Factors not shown to increase the risk for latex sensitization in health-care workers included duration of exposure to latex gloves either by age or by years of work as an anesthesiologist. This reinforces the idea that extended or massive exposure in and of itself may be neither necessary nor sufficient to cause sensitization if the person is not genetically predisposed to allergic disease. Furthermore, we identified persons still in residency training with limited exposure to latex who had become sensitized. Heese et al. also reported sensitization to latex during residency training in dental students. In contrast to our results, they found an increasing prevalence of latex sensitization in dental students with increasing time in residency. Contrary to previous reports, [10,25]we found neither sex nor racial differences in the prevalence of latex sensitization among white persons compared with African-Americans, Asian-Americans, or Hispanic-Americans. The greater prevalence of latex sensitization among men compared with women and among white persons shown by Lebenbom-Mansour et al. may have resulted from selections bias because they studied volunteers from an ambulatory surgery patient population on the day of surgery. Grzybowski et al. reported racial but not sex differences for latex sensitization among nurses. The voluntary nature and incomplete ascertainment of that study may also have led to selection bias that could account for their findings.

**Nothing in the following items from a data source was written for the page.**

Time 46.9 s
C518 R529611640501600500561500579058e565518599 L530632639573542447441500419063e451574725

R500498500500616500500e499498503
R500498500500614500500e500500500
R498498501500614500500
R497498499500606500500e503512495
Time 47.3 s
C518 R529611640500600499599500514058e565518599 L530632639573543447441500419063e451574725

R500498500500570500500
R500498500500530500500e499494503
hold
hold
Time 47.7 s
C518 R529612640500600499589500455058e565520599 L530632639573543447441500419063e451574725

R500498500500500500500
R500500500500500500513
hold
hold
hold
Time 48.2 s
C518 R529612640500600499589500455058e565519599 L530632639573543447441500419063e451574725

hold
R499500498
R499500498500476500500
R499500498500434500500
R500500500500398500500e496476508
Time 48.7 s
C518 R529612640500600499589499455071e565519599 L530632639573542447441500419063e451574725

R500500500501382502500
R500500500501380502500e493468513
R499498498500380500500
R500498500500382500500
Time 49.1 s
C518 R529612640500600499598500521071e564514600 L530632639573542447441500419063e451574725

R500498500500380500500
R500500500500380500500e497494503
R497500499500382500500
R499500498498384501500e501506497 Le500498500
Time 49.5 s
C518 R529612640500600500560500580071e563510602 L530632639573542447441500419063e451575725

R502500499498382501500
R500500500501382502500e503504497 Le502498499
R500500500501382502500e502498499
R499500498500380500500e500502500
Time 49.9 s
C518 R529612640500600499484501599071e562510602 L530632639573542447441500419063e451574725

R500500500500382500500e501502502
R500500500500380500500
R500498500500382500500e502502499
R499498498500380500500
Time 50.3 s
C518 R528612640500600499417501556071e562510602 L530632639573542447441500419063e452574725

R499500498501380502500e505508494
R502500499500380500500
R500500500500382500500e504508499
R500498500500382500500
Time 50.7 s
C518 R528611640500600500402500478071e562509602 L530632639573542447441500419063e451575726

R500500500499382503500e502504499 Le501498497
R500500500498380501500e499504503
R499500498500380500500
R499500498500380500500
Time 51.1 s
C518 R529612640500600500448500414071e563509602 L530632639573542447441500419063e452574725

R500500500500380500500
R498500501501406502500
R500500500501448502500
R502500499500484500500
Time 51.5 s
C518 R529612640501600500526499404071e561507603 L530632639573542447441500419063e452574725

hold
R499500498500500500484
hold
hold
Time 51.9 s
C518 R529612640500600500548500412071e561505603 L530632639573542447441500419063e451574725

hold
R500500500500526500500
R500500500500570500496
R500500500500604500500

In conclusions, we studied a cohort of high-risk health-care workers for latex allergy. We used four independent tests to maximize the accuracy of diagnosis: a clinical history questionnaire, a characterized reproducible nonammoniated latex reagent to perform puncture skin testing, a Food and Drug Administration-approved serologic assay to quantify latex-specific IgE antibody in serum, and, when required for clarification, a validated two-stage latex glove provocation procedure. Using these methods, we determined that the prevalence of latex sensitization within this cohort of anesthesiologists in 12.5%, with overt symptoms appearing in 2.4%. Significant risk factors for latex sensitization included a history of atopy; history of allergy to bananas, avocados, or kiwis; and skin symptoms with the use of powdered latex gloves. These data support the need to transform the health-care environment into a latex-safe one that minimizes latex exposure to patients and hospital staff.